Last month, the Supreme Court granted cert in Loper Bright Enterprises v. Raimondo. Though the case hasn’t yet been set for oral argument, it is already being described as a potential death blow to the administrative state. That’s in part because of the question it asks: whether the Court should overrule (or significantly “clarify”) Chevron USA, Inc. v. National Resources Defense Council.
But even if Chevron is overruled, the result may be less consequential than some hope. According to at least one prominent scholar, there may be no way to restore a pre-Chevron world. The trend toward greater judicial deference may be unstoppable. And we may be too far down the road to turn back from the modern administrative state.
To be sure, that is not the prevailing view. Most observers think Loper could be quite significant, despite its quotidian origins. The case arose out of a dispute over national fisheries. Almost a decade ago, the National Marine Fisheries Service passed a rule requiring certain fishing boats to pay the salaries of on-board federal monitors. A group of fishermen sued to block the rule. But the D.C. Circuit concluded the rule was an acceptable interpretation of the relevant statute. The court conceded that the statute required payment only in a few circumstances—and this wasn’t one of them. But the statute didn’t explicitly forbid the Service from requiring payment in other circumstances. That silence left the statute ambiguous. And given the ambiguity, the court deferred to the agency’s view.

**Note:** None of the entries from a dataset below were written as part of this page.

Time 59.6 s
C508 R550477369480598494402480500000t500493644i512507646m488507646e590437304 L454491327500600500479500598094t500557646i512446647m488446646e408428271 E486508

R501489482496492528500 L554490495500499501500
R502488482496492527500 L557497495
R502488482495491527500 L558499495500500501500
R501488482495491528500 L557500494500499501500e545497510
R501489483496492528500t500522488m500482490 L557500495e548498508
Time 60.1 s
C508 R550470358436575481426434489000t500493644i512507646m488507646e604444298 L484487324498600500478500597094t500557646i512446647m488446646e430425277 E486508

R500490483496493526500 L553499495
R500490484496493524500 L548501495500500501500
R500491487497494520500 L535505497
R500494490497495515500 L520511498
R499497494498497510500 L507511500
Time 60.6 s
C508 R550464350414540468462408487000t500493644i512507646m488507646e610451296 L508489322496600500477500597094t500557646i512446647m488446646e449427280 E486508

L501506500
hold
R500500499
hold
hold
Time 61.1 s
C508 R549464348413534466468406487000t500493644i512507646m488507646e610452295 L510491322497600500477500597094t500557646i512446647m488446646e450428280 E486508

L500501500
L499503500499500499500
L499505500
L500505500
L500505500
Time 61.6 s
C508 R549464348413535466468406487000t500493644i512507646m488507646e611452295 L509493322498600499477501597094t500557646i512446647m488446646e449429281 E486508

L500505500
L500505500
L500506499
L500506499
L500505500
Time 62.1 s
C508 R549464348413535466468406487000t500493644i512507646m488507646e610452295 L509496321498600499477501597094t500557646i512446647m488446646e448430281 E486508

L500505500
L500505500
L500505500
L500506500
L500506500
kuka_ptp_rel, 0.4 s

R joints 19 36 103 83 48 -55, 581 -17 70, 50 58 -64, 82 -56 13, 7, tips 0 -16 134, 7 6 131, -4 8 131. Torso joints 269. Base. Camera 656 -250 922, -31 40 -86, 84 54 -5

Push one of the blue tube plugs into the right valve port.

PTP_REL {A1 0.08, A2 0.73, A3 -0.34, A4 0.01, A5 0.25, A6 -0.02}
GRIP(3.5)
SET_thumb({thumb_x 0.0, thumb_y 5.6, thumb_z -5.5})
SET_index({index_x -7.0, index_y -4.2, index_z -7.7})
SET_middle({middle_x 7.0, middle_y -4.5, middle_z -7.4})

As a matter of pure statutory interpretation, that conclusion was novel and debatable. So it was no great surprise when the Supreme Court took the case. The surprise came, however, when the Court picked its question for review. The fishermen’s petition offered the Court two questions: one about how to read the statute, the other about Chevron. And the Court accepted only the second one. The Court, in other words, had no interest in mundane questions of fishery law. It was interested only in the big question—whether Chevron should be curtailed or overruled.
That is indeed a big question. For decades, Chevron has been one of the most controversial decisions in all of administrative law (if not all law). Its core holding is that when a statute is ambiguous, the agency charged with administering the statute gets the first crack at interpreting it. And if the agency’s interpretation is “reasonable,” courts should defer—even if they would have read the statute differently on their own.
That approach is sometimes called the “Chevron two-step.” Courts have defended the two-step as a way of respecting legislative will. Congress chose to give interpretive authority to an agency. And Congress’s choice, once embodied in a statute, is the law. So why shouldn’t courts respect that choice?
But others have seen the matter differently. Critics have characterized the two-step not as respect for congressional authority, but as abdication of judicial responsibility. They have argued that Article III vests all judicial power in courts. Judicial power includes the power to “say what the law is.” Courts therefore have a duty to interpret statutes independently. In every case, they have to give a statute its best reading. They cannot defer to an agency interpretation just because that interpretation is “reasonable.”
Some of those critics now see Loper as an opportunity. They have long blamed Chevron for distorting the constitutional order. They think excessive deference disempowers Congress and the judiciary. And in those branches’ place, Chevron elevates the executive branch (or, less charitably, unelected bureaucrats). But if Chevron were overruled, the other two branches would have to resume their traditional roles. Congress would have to legislate more often and with more specificity. And courts would have to interpret legislation using traditional legal tools. They would, in short, have to return to the classical model of lawmaking and judging.
But that view might be wrong. The contrary view was laid out nearly seven years ago, by Harvard professor Adrian Vermeule. In Law’s Abnegation, Vermeule argued that deference was not the result a single case, or even a series of cases. Instead, it arose out of broader economic, political, and legal forces. In the modern era, Congress had confronted big, complex, fast-moving problems. Those problems couldn’t be dealt with through traditional lawmaking procedures. So rather than do nothing, Congress gave more power to agencies. It instructed agencies to develop policy through quicker, more precise methods. And courts, recognizing those delegations as law, deferred to agency policymaking. The result was the modern administrative state.
Notice what this description implies about deference. It suggests that deference is not only proper, but inevitable. If delegation is law, then courts have no choice but to defer. And what’s more, this kind of deference is self-reinforcing. When courts defer, they create legal doctrines to justify deference. Those doctrines then bleed into other areas and justify more deference. A feedback loop sets in, and the law spins inexorably toward administrative supremacy.
If this view is right, Loper may be less significant than it first appears. Just as one decision did not create the administrative state, one decision cannot end it. Even if the Court pares back deference in Loper, it will still be driven to defer more and more to agency policymaking. The legal process will demand it.
Some may shudder at that possibility. But whether or not we see it as a bad thing, it does seem to match the long-term trend. Over time, courts do seem to defer to agencies more and more. And if that trend holds, it means that Loper may be nothing but a speed bump. Even if the Court overrules Chevron in fact, we will never be free of Chevron in spirit. We will take one step back, two steps forward in an endless recursion toward the inevitable administrative state.